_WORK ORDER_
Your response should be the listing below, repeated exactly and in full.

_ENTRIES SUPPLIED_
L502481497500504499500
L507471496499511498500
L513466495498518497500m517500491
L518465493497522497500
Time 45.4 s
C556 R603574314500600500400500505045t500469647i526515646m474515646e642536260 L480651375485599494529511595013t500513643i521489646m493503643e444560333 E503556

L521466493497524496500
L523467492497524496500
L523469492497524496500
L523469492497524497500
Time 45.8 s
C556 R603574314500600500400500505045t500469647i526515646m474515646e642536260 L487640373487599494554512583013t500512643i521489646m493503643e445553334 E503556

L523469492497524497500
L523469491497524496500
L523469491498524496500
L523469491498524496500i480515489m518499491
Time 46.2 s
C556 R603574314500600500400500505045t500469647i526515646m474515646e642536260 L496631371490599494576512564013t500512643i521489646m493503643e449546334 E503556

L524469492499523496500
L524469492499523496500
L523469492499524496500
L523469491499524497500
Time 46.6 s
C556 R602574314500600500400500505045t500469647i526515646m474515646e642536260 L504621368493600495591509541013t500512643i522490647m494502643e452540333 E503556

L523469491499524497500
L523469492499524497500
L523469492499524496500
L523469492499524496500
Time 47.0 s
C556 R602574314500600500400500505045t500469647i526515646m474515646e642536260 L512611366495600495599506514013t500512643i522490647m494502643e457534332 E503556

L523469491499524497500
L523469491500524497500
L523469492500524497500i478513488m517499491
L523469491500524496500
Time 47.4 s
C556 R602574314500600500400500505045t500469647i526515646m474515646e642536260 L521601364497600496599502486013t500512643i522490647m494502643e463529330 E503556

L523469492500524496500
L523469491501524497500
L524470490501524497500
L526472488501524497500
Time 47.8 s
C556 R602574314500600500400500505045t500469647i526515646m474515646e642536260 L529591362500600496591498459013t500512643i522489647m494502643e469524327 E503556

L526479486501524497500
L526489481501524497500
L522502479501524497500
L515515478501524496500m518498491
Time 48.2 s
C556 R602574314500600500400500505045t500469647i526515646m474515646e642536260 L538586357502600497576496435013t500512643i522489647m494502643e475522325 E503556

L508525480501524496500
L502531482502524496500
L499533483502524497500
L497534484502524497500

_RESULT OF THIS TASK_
L502481497500504499500
L507471496499511498500
L513466495498518497500m517500491
L518465493497522497500
Time 45.4 s
C556 R603574314500600500400500505045t500469647i526515646m474515646e642536260 L480651375485599494529511595013t500513643i521489646m493503643e444560333 E503556

L521466493497524496500
L523467492497524496500
L523469492497524496500
L523469492497524497500
Time 45.8 s
C556 R603574314500600500400500505045t500469647i526515646m474515646e642536260 L487640373487599494554512583013t500512643i521489646m493503643e445553334 E503556

L523469492497524497500
L523469491497524496500
L523469491498524496500
L523469491498524496500i480515489m518499491
Time 46.2 s
C556 R603574314500600500400500505045t500469647i526515646m474515646e642536260 L496631371490599494576512564013t500512643i521489646m493503643e449546334 E503556

L524469492499523496500
L524469492499523496500
L523469492499524496500
L523469491499524497500
Time 46.6 s
C556 R602574314500600500400500505045t500469647i526515646m474515646e642536260 L504621368493600495591509541013t500512643i522490647m494502643e452540333 E503556

L523469491499524497500
L523469492499524497500
L523469492499524496500
L523469492499524496500
Time 47.0 s
C556 R602574314500600500400500505045t500469647i526515646m474515646e642536260 L512611366495600495599506514013t500512643i522490647m494502643e457534332 E503556

L523469491499524497500
L523469491500524497500
L523469492500524497500i478513488m517499491
L523469491500524496500
Time 47.4 s
C556 R602574314500600500400500505045t500469647i526515646m474515646e642536260 L521601364497600496599502486013t500512643i522490647m494502643e463529330 E503556

L523469492500524496500
L523469491501524497500
L524470490501524497500
L526472488501524497500
Time 47.8 s
C556 R602574314500600500400500505045t500469647i526515646m474515646e642536260 L529591362500600496591498459013t500512643i522489647m494502643e469524327 E503556

L526479486501524497500
L526489481501524497500
L522502479501524497500
L515515478501524496500m518498491
Time 48.2 s
C556 R602574314500600500400500505045t500469647i526515646m474515646e642536260 L538586357502600497576496435013t500512643i522489647m494502643e475522325 E503556

L508525480501524496500
L502531482502524496500
L499533483502524497500
L497534484502524497500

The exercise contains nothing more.